Less Than 2% of the Medical Interpreters We Work with Are Certified. Here’s Why That’s the Most Honest Answer. 

Man sitting at his desk smiling. He's holding and looking at two pieces of paper comparing qualified vs. certified interpreters.

We get asked about certification all the time.  

“What percentage of your healthcare interpreters are certified?”  

Our answer is less than 2%. And, almost without exception, that number lands like a thud. 

It’s the reality of the profession, and the instinct to push back is worth taking seriously. The concern isn’t with our 2%. The concern is with the misunderstanding about what medical interpreter certification actually looks like in the industry.  

Let’s take a closer look. 

There Are Two Nationally Recognized Certifications in Healthcare Interpreting 

In the U.S., two independent bodies certify healthcare interpreters: the Certification Commission for Healthcare Interpreters (CCHI) and National Board of Certification for Medical Interpreters (NBCMI). 

Both credentials require documented language proficiency, a minimum of 40 hours of formal interpreter training, passing scores on independently developed written and oral exams, and ongoing continuing education for renewal.  

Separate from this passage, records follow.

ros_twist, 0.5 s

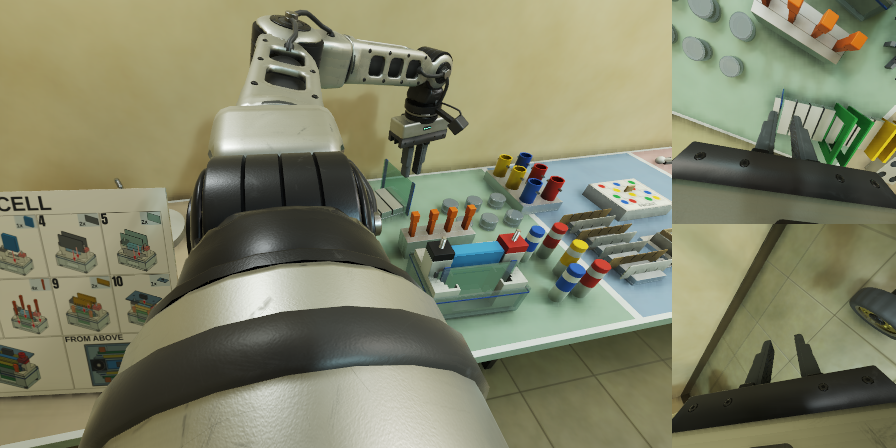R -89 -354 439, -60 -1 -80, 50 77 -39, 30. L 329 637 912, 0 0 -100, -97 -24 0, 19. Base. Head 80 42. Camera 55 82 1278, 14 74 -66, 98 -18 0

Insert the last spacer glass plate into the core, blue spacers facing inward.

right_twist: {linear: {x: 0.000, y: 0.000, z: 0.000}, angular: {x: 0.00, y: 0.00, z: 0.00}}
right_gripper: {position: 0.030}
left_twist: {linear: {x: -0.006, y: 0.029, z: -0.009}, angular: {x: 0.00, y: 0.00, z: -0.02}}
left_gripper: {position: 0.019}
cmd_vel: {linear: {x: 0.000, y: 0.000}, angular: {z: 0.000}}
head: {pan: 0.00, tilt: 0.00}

Full certification requires an oral exam, but the oral exam for both CCHI and NBCMI certifications only exists for a limited number of languages. 

CCHI’s full interpreter bilingual performance exam exists for Spanish, Arabic, and Mandarin. 

NBCMI’s written and oral exam covers Spanish, Mandarin, Russian, Cantonese, Korean, and Vietnamese. 

That’s it. That’s the full list. 

An interpreter working in Somali, Haitian Creole, Pashto, Burmese, Nepali, Amharic, Tigrinya, or Rohingya, for example, can’t become fully nationally certified in their language pair. It’s not because of any deficiency in skill or preparation; it’s because the testing infrastructure for their language doesn’t exist yet. 

WATCH: CCHI raises the certification bar with their ETOE exam 

Why 2% Is the Honest Answer 

The total certified interpreter pool in the U.S. is far smaller than demand requires. CCHI has been issuing credentials since 2009. Despite more than a decade of work, the combined CCHI and NBCMI registries represent a fraction of the interpreter workforce this country needs.  

Divide a small pool of nationally certified medical interpreters into a small number of certifiable languages by a total network built to reflect the actual linguistic diversity of clients, and you get approximately 2%. 

Even if every credential-holder worked exclusively in healthcare, for example, the certified interpreter pool could not come close to meeting daily demand in a country with over 65 million people speaking a language other than English. 

What Makes a Qualified Medical Interpreter  

Just because national certification isn’t possible for all languages doesn’t mean that 98% of the interpreters we work with are unqualified. The absence of certification does not mean the absence of rigor. 

It’s the opposite, actually. 

Interpreters who aren’t certified still must be qualified, and in healthcare settings, that means medically qualified. 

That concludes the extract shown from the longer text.